The SAE chisel-construct cycle appears here in an unusually clear three-layer structure. First layer: twelve-tone equal temperament is Western music's construct. Bach's Well-Tempered Clavier (1722) began solidifying it; industrialized piano manufacturing completed its standardization. Everything else — just intonation, meantone temperament, harmonic series tunings, non-octave scales, historical and ethnic tuning systems — became the remainder of that construct. They existed, but without names, without symbols, without tools. Second layer: Manuel Op de Coul's Scala format (1992) attempted to give these remainders a notation, becoming the microtonal community's interchange standard. But Scala is static — an .scl file is just a line-by-line list of intervals with no algorithms, no generative logic, no abstraction power. Scala itself became a new construct. SonicWeave chisels away Scala's rigidity, making scale description programmable: eulerGenus(3*3*3 * 5*5 * 7, 3*5) generates an Euler genus scale; defer organize(10.) auto-sorts and coalesces intervals closer than 10 cents. Third layer: every mainstream programming language treats numbers as pure arithmetic objects. SonicWeave chisels away that assumption — here, numbers ARE intervals, operations ARE interval manipulations, the entire type system is built around frequency ratios and cent values. This is a programming language ontology we have never seen before.

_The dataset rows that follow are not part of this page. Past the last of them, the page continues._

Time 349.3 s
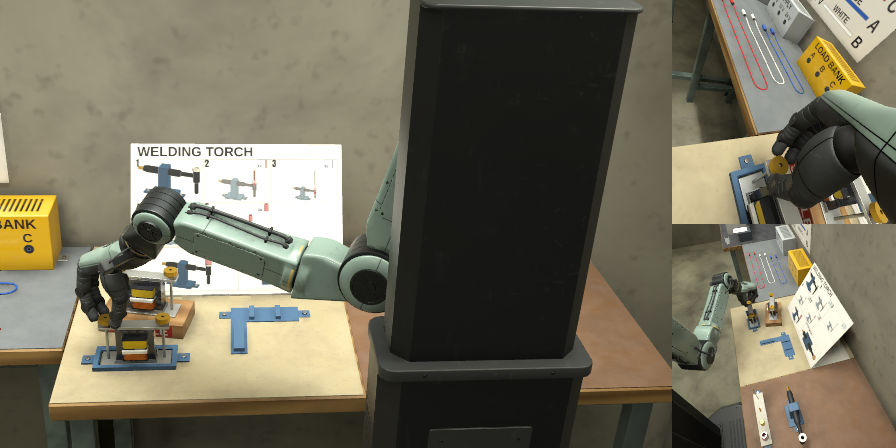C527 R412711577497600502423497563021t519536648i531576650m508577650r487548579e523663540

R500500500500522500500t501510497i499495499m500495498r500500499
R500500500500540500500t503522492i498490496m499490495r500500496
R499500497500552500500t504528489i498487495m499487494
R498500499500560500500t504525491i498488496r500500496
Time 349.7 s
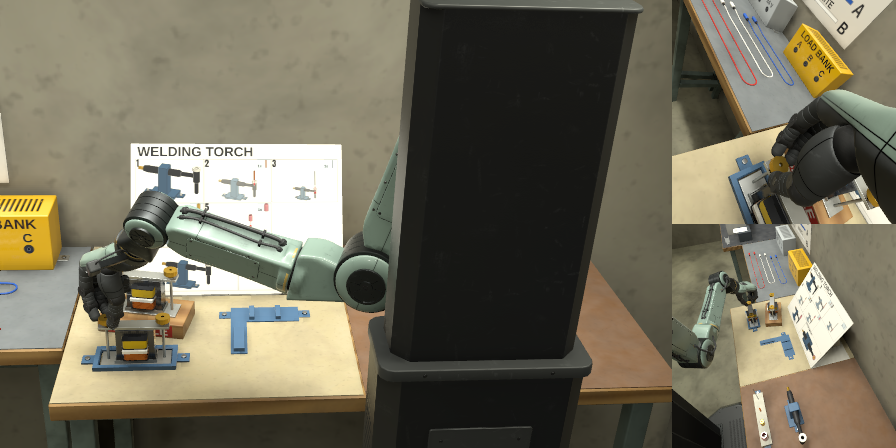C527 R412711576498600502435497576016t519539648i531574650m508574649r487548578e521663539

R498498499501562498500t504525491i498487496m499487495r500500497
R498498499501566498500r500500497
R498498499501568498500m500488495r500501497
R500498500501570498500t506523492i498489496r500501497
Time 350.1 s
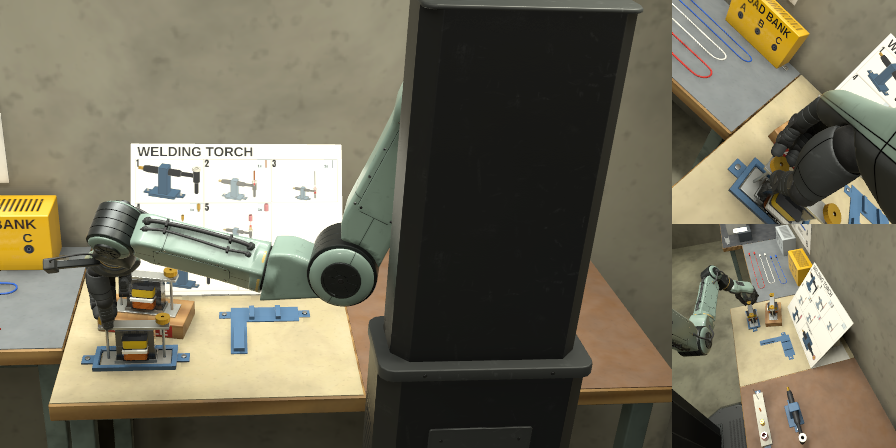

SonicWeave's naming gap is almost infinitely wide. It is not a programming language (it generates tunings, not software). It is not a music notation system (it is code, not notation). It is not a calculator (it has control flow, functions, and data structures). It is not a synthesizer or DAW (it does not directly produce sound, though Scale Workshop can). It is not a math library (its primitives are intervals and pitches, not numbers). The programming language design community does not know it exists — the sonic-weave repository has 9 stars, 820 commits, 69 releases. The xenharmonic community knows it but cannot categorize it. The music technology world has barely touched it. It is an active remainder: its logic is still growing, its syntax is still evolving, its 64 open issues are still debating what this language should be. Seeing it now matters more than seeing it later — when it is finally named, its beauty as remainder will become the beauty of construct, and we will lose the view from today's crevice.